Error `Type 'number' is not assignable to type 'T'.`

Hello!

I think I fell on this same issue. Here’s my example:

function test1<T, K1 extends keyof T | ((a: T) => R), R>(t: T, a: K1) {
  // Compiling Error. It Can't understand a is callable in the first, and a key of T in the second
  return typeof a === 'function' ? a(t) : t[a];
}
function test2<T, R>(t: T, a: keyof T | ((a: T) => R)) {
  // Works as intended
  return typeof a === 'function' ? a(t) : t[a];
}

Playground Link

Still related to this issue, I have an extended example of the above one where I also had a compiler error:

function test1<T, K1 extends keyof T | ((a: T) => R), R>(t: T, a: K1) {
    return typeof a === 'function' ? a(t) : t[a];
}
function test2<T, R>(t: T, a: keyof T | ((a: T) => R)) {
  return typeof a === 'function' ? a(t) : t[a];
}

function max<T, R>(mapper: (a: T) => R) {
  return (a: T[]) => {
    let last: R | undefined;
    a.forEach((x) => {
      const mapped = mapper(x);
      if (last === undefined || last < mapped) {
        last = mapped;
      }
    });
    return last;
  };
}

test1([1, 2, 3], max((x) => x * 2)); // Compiling Error. x is resolved to unknown
test2([1, 2, 3], max((x) => x * 2)); //Work as intended

Playground Link

None of this is a production problem, though. I’m actually studying and playing around with typing and trying to provide the most intelligent inferences I can. I tried to add a feature to this package where some arguments could be a keyof something or a function mapper. This is where I fell in this limitation.

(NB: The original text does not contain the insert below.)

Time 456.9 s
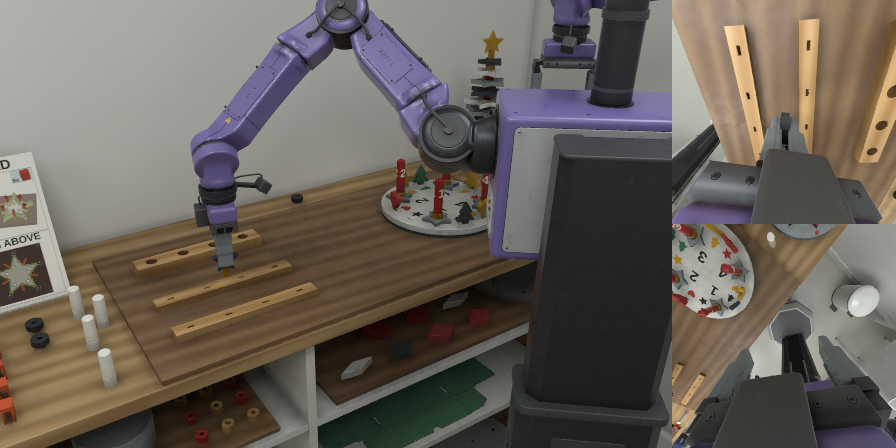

Just a minimal example that raises the error. I really think that it should be solve. On my case, it has a huge impact and force me to introduce a lot of assertions and type casting within my code, leading to a huge part of code not being checked correctly by the typing system…

type A = {
    testable: true
    doTest: () => void
}
type B = {
    testable: false
};

type Union = A | B

function notWorking<T extends Union,>(object: T) {
    if (!object.testable) return
    object.doTest() // Property 'doTest' does not exist on type 'T'. Did you mean 'testable'?
}

Please, note that the following function would work:

function working(object: Union) {
    if (!object.testable) return
    object.doTest()
}

A Playground would make things easier to work with.